JavaScript: Convert a string to Unicode code points (2 ways)

Last updated: August 05, 2023

Unicode code points are the numerical values that represent each character in the Unicode standard, which covers over a million characters from various languages, scripts, symbols, and emojis. Converting a string to Unicode code points can be useful for various purposes, such as encoding, decoding, escaping, or analyzing text data.

This concise, example-based article will walk you through a couple of different ways to turn a given string into an array of Unicode code points in both modern JavaScript (ES6 and beyond) and classic JavaScript (that can run on ancient browsers like IE 10). Without any further ado, let’s get started.

Using String.prototype.codePointAt()

This approach uses the built-in method codePointAt() of the String.prototype object to return the Unicode code point of a character at a given index in the string. It can handle any valid Unicode character in the string.
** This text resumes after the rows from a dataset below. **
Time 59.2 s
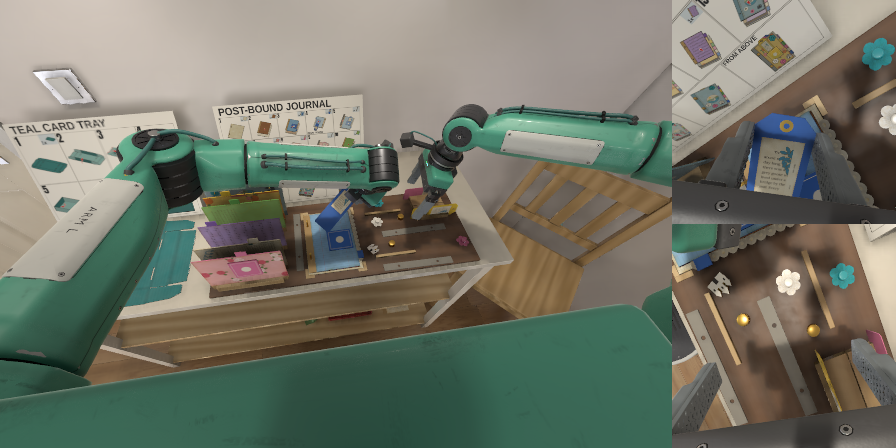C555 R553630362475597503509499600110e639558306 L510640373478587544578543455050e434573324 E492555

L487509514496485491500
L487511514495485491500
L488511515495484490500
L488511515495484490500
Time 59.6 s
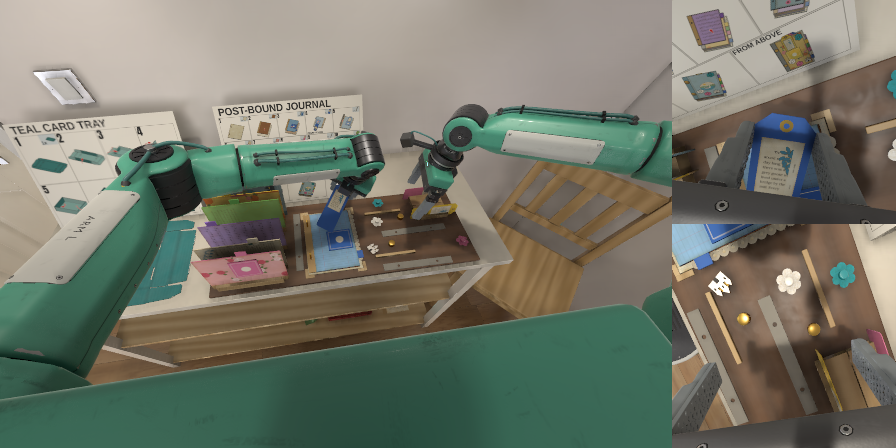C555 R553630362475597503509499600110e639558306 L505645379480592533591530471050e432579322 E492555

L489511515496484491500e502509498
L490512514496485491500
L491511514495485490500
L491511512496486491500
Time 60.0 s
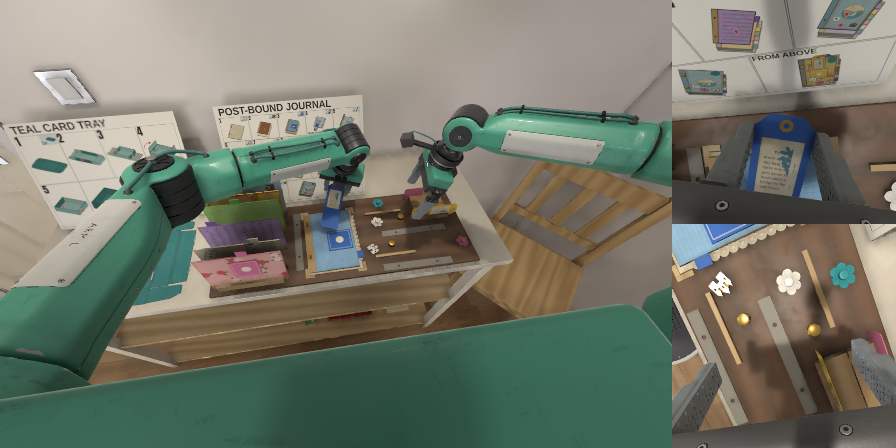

The steps to get the job done are:

  1. Declare an empty array to store the output code points.
  2. Use a for-of loop to iterate over each character in the string.
  3. Use the codePointAt() method with the index of the current character as the argument to get its code point value.
  4. Push the code point value to the output array using the Array.push() method.
  5. Return or log the output array.

Words might be confusing. Here’s an example:

// Input string
const str = 'Welcome to Sling Academy!';

// Output array
const codePoints = [];

// Loop over each character in the string
for (const char of str) {
  // Get the code point value of the character
  const codePoint = char.codePointAt(0);
  // Push the code point value to the output array
  codePoints.push(codePoint);
}

// Log the output array
console.log(codePoints);

Output:

[87, 101, 108, 99, 111, 109, 101, 32, 116, 111, 32, 83, 108, 105, 110, 103, 32, 65, 99, 97, 100, 101, 109, 121, 33]

This approach may not work in older browsers or environments that do not support ES6 features. If you cannot accept that, the next section of this article is the way to go.
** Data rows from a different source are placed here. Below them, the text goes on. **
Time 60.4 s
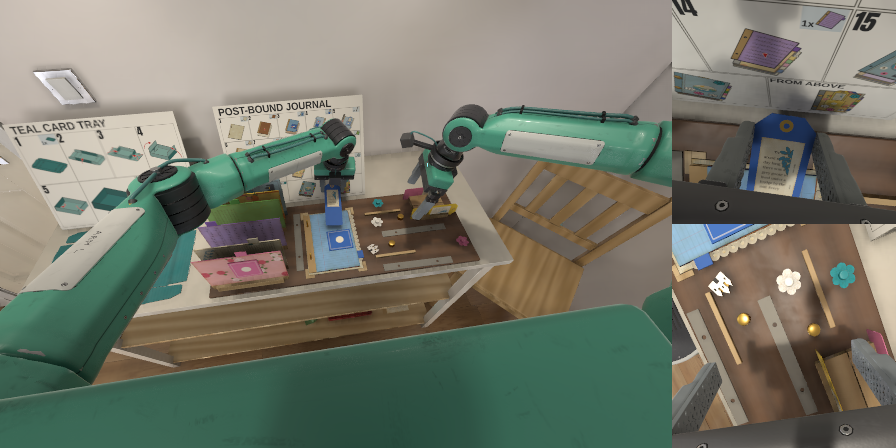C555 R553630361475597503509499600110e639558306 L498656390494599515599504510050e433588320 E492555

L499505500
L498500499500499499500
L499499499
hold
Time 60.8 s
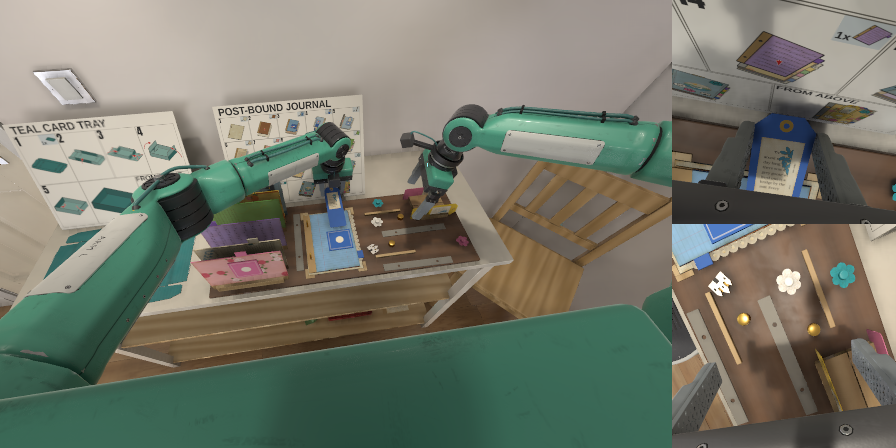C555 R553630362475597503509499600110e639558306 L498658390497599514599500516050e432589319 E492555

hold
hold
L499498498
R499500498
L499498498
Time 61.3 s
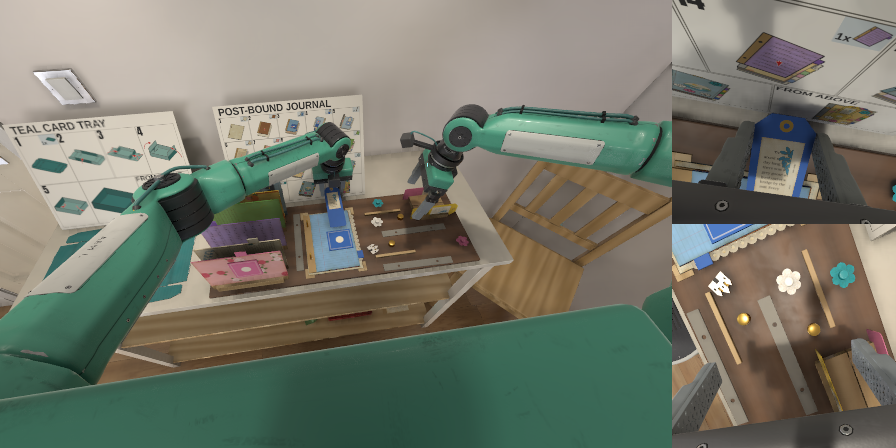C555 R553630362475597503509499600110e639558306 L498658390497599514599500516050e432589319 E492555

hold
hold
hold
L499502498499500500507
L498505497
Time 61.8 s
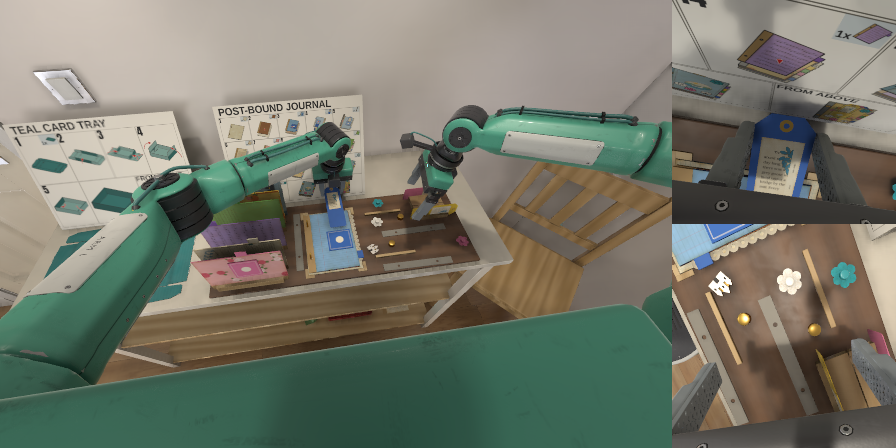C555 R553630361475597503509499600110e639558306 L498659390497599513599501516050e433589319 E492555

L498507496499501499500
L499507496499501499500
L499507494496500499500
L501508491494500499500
Using String.prototype.charCodeAt() and bitwise operations

This approach is compatible with older browsers and environments that do not support ES6 features. It can also handle any valid Unicode character in the string. The trade-off is that it is more complex and verbose than the preceding technique.

The core idea here is to use the built-in method charCodeAt() of the String.prototype object to return the UTF-16 code unit value of a character at a given index in the string. This method can only handle 2-byte characters (BMP characters) by returning their code unit value directly. For 4-byte characters (supplementary characters), it returns two separate values for each half of their surrogate pair. To get their full code point value, some bitwise operations are needed to combine their high and low surrogates.

The steps are as follows:

  1. Declare an empty array to store the output code points.
  2. Use a for-of loop to iterate over each character in the string.
  3. Use the charCodeAt() method with the index of the current character as the argument to get its UTF-16 code unit value.
  4. Check if the code unit value is between 0xD800 and 0xDBFF, which means it is a high surrogate of a supplementary character.
  5. If yes, use another charCodeAt() method with the index of the next character as the argument to get its low surrogate value. Then use some bitwise operations to combine them into a full code point value. The formula is: (high - 0xD800) * 0x400 + (low - 0xDC00) + 0x10000.
  6. If no, use the code unit value as the code point value directly.
  7. Push the code point value to the output array.
  8. Return or log the output array.

Code example:

// Input string
const str = 'Welcome to Sling Academy!';

// Output array
const codePoints = [];

// Loop over each character in the string
for (let i = 0; i < str.length; i++) {
  // Get the UTF-16 code unit value of the character
  let codeUnit = str.charCodeAt(i);
  // Check if it is a high surrogate of a supplementary character
  if (codeUnit >= 0xd800 && codeUnit <= 0xdbff) {
    // Get the low surrogate value of the next character
    let lowSurrogate = str.charCodeAt(i + 1);
    // Combine them into a full code point value
    let codePoint =
      (codeUnit - 0xd800) * 0x400 + (lowSurrogate - 0xdc00) + 0x10000;
    // Push the code point value to the output array
    codePoints.push(codePoint);
    // Skip the next character as it is already processed
    i++;
  } else {
    // Use the code unit value as the code point value directly
    codePoints.push(codeUnit);
  }
}

// Log the output array
console.log(codePoints);

Output:

(25) [87, 101, 108, 99, 111, 109, 101, 32, 116, 111, 32, 83, 108, 105, 110, 103, 32, 65, 99, 97, 100, 101, 109, 121, 33]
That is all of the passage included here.